- Born: February 1965 (age 61) Zhuji, Zhejiang, China
- Education: Hangzhou University Technische Universität Berlin
- Awards: TWAS Prize (2013) Tan Kah Kee Award (2014)
- Scientific career
- Fields: Molecular Biology
- Workplaces: Shanghai Institute of Biochemistry and Cell Biology
- Website: SIBCB

= Xu Guoliang =

Chinese molecular geneticist

Xu Guoliang (徐国良; born February 1965) is a Chinese molecular geneticist. He is a professor at the Shanghai Institute of Biochemistry and Cell Biology and an academician of the Chinese Academy of Sciences.

== Biography ==
Xu graduated from Hangzhou University Department of Biology in 1985, and obtained his master's degree at Institute of Genetics and Developmental Biology, Chinese Academy of Sciences in 1989. In 1993 he earned his Ph.D. from Max Planck Institute for Molecular Genetics and Technische Universität Berlin.

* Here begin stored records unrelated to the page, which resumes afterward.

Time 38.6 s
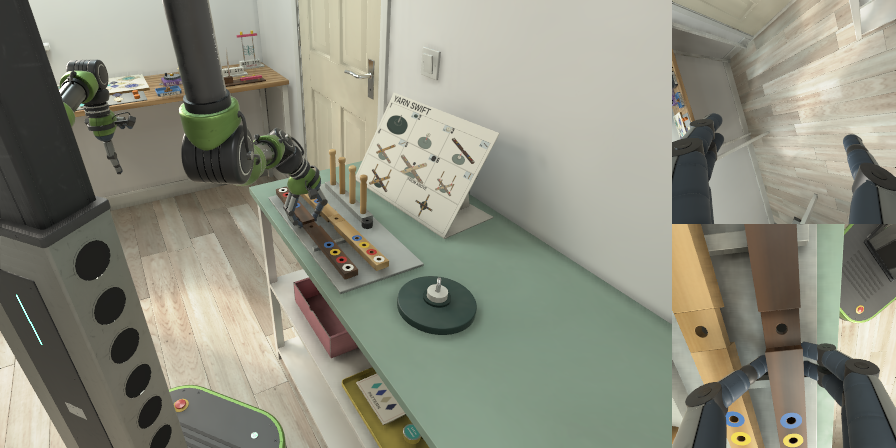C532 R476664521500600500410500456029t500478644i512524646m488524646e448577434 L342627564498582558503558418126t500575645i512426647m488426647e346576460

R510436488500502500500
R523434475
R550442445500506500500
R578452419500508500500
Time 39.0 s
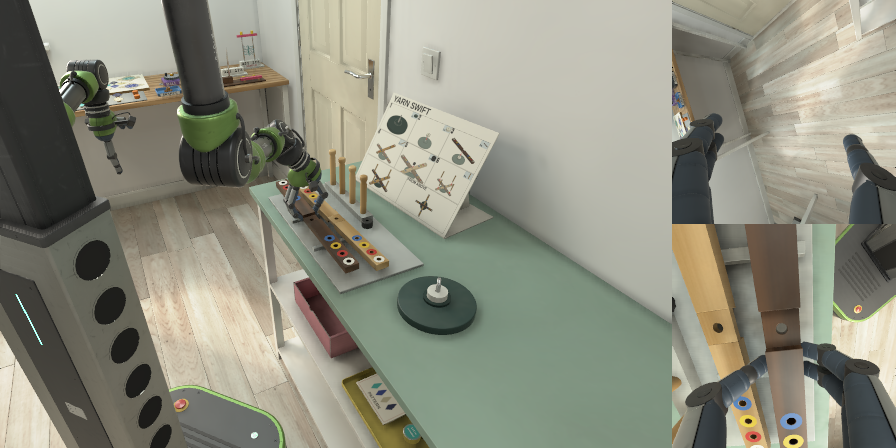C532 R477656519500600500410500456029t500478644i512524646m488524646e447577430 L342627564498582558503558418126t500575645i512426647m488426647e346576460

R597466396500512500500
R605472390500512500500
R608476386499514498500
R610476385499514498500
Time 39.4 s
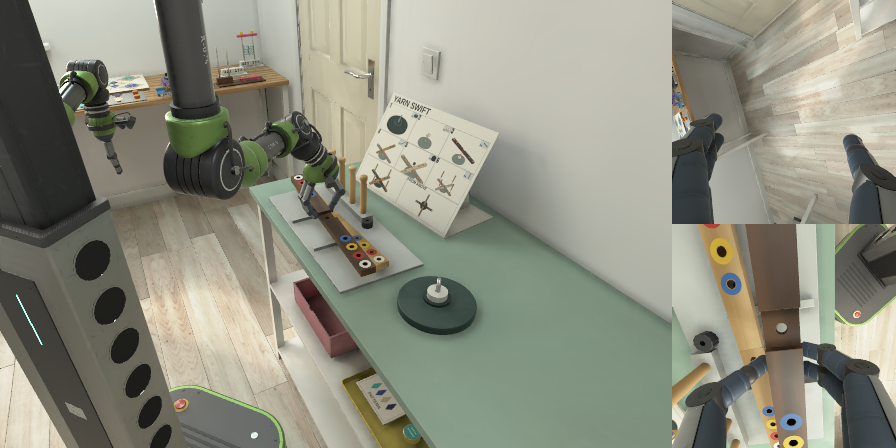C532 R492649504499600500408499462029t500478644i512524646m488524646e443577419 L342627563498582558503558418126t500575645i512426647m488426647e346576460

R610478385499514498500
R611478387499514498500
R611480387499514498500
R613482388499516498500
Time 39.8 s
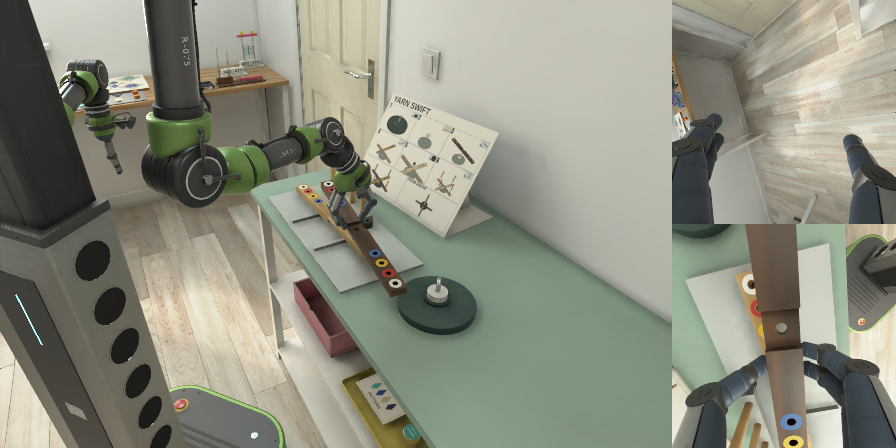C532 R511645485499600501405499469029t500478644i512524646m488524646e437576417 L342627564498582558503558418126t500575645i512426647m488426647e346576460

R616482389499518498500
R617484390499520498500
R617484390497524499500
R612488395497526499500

Xu's research mainly focuses on the epigenetic regulation. In 2011 his group discovered that the DNA oxidative demethylation is mediated by DNA oxidase TET and glycosidase TDG, and clarified its role in the canceration of the cells. In 2014, he published his study concerning the effect of DNA methylation and histone modification.

In 2013, Xu was awarded the TWAS Prize "for his contribution to the understanding of the role and mechanism of DNA oxidation in epigenetic regulation of mammalian development". He won the Tan Kah Kee award in 2014. In 2015, he was elected a member of the Chinese Academy of Sciences.